Conformational switching in the γ-phosphate-binding loop. (A) Comparison of the conformations of the γ-phosphate-binding loops (highlighted in gold) from the distantly related GHKL-family proteins GyrB, MutL and Hsp90. In the GyrB and MutL structures, where the N-terminal domain (not shown) contains a bound ATP analogue, the loops adopt an active conformation in which the catalytically essential basic residue (cyan) can contact the γ-phosphate. In uncomplexed Hsp90 in the absence of a nucleotide-bound N-terminal domain, the loop adopts a retracted structure with a short helix, in which the catalytic Arg 380 points back to the middle segment. (B) Detailed view of the retracted conformation of the catalytic loop (370–390) in Hsp90. Gln 384 and Lys 387, and the catalytically essential Arg 380 make ion-pair and polar interactions with a series of acidic residues (Glu 353, Glu 355 and Asp 356) on the overlying structure. (C) Detailed view of the catalytic loop of Hsp90 in the M-Hsp90–N-Aha1 complex.
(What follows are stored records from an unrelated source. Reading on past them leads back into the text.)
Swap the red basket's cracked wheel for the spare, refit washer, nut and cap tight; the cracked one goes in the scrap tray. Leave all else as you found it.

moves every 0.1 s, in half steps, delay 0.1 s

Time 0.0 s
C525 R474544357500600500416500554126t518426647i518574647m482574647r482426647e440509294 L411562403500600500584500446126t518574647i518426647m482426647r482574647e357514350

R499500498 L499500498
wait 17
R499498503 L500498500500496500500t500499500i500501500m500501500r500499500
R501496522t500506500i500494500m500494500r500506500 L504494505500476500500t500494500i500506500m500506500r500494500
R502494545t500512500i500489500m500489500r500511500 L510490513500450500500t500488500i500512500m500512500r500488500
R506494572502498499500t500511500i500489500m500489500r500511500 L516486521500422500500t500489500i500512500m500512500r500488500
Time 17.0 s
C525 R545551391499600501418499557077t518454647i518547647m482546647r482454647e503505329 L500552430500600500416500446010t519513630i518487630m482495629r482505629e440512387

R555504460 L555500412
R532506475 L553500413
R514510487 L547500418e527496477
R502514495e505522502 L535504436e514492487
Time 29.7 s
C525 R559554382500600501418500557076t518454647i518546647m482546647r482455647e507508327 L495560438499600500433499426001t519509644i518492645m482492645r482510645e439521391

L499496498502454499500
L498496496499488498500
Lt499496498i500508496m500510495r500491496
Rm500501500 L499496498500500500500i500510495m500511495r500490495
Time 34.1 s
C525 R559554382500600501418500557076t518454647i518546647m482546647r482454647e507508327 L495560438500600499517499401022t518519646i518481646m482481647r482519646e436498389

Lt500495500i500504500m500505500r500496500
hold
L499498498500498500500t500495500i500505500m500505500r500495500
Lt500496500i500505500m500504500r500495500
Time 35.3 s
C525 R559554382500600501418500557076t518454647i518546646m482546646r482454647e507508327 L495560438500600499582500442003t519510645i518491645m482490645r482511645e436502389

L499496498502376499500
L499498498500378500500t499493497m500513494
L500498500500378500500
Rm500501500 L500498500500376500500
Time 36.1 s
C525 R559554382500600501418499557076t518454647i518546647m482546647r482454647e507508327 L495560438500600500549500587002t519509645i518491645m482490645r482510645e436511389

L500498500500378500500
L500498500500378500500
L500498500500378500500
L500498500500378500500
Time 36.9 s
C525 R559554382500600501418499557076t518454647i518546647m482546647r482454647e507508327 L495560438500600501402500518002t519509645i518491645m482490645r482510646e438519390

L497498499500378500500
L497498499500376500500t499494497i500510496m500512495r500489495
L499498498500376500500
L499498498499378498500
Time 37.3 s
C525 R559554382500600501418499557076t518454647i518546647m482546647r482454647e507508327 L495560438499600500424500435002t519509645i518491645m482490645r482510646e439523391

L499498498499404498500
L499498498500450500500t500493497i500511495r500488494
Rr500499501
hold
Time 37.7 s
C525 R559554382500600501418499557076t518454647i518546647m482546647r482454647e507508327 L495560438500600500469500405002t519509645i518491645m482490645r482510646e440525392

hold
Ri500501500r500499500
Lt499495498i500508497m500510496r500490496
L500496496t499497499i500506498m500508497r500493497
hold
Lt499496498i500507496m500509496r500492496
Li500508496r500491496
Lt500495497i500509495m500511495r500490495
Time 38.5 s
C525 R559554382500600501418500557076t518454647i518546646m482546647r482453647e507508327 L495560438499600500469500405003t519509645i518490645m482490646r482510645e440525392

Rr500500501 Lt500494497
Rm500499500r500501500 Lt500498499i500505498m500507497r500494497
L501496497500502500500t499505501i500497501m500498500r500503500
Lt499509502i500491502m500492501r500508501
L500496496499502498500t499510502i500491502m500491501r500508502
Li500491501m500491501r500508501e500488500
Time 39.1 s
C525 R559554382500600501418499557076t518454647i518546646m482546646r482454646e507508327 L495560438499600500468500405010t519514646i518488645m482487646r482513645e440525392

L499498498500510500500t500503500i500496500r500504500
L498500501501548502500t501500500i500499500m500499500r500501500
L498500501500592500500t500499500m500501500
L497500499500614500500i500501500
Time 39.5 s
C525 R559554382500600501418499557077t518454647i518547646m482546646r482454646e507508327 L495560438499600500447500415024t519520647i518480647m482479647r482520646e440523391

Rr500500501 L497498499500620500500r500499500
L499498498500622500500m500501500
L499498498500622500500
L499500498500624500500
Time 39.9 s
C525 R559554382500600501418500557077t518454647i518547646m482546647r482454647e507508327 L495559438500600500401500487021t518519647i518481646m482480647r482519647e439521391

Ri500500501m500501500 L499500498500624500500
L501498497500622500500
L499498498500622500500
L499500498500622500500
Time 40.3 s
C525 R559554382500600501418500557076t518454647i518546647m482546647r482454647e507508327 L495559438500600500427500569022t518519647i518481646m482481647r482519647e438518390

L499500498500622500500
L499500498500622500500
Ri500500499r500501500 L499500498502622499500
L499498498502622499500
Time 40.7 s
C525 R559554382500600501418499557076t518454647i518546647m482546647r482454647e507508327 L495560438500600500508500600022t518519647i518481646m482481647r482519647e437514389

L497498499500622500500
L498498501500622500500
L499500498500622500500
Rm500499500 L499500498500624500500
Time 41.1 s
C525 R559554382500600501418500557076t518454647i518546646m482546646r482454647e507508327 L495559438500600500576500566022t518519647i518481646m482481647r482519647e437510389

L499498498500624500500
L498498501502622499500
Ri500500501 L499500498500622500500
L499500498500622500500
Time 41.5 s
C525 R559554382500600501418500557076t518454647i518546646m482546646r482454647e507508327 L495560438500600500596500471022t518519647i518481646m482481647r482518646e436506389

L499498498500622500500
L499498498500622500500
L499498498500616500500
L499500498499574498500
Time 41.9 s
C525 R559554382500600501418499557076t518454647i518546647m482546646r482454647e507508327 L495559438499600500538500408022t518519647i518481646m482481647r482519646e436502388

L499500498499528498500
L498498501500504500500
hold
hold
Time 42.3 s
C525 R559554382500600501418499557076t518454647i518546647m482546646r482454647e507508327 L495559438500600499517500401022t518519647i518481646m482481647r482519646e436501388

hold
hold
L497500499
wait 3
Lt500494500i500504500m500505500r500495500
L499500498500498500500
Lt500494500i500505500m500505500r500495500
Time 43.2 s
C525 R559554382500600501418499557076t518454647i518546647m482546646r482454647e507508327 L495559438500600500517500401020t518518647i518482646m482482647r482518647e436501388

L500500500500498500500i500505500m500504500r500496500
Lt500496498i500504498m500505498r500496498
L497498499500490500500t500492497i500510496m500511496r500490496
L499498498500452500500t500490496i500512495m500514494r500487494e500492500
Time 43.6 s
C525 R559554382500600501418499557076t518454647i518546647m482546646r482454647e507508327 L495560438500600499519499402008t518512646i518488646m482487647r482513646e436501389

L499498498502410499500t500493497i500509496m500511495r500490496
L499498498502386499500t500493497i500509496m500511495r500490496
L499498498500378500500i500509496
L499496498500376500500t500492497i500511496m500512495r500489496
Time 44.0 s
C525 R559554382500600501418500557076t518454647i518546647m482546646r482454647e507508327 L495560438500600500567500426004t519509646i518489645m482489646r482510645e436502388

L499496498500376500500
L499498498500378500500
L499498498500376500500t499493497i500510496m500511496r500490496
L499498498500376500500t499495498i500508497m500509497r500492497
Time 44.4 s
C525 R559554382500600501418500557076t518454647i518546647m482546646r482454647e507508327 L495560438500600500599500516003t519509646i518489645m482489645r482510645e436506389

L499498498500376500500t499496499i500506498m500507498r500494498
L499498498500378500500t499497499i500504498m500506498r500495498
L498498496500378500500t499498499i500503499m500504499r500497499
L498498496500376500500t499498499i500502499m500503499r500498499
Binding of Aha1 causes the side chain of Lys 387 to move >15 Å, breaking its intramolecular ion-pair interaction with Asp 356 to hydrogen bond to the main-chain carbonyl of Leu 66 and ion pair with the side-chain carboxyl of Asp 53 of Aha1. Simultaneously, Ile 88 moves >8 Å to pack against the side chain of Leu 66 on Aha1. These movements add an extra turn to the beginning of the long helix following the catalytic loop in Hsp90, and destabilise the short helix (379–386), releasing Arg 380 from its retracted and inactive interaction with Glu 353 and Glu 355. (D, E) As (C), but from two other crystallographically independent copies of the M-Hsp90–N-Aha1 complex, showing the plasticity of the Hsp90 middle-segment catalytic loop.

Figure 6

Functional analysis of Hsp90–Aha1 interacting residues. (A) The basic RKGK motif in Aha1 forms ion pairs with acidic side chains in the catalytic loop that will stabilise the active conformation. Mutation of all these residues to alanine produces a substantial decrease in ATPase activation as judged by the maximal activation achieved at saturation, but with little decrease in affinity. (B) Asp 53 in Aha1 and Lys 387 in Hsp90 form part of the core interaction between the two proteins following a binding-induced conformational change in the 370–390 loop of Hsp90. Mutation of either of these residues to alanine, which permits the conformational change, causes a decrease in affinity but only a small decrease in ATPase activation. Charge-reversal mutations at either residue prevent adoption of the binding-induced conformation and substantially decreases activation and affinity.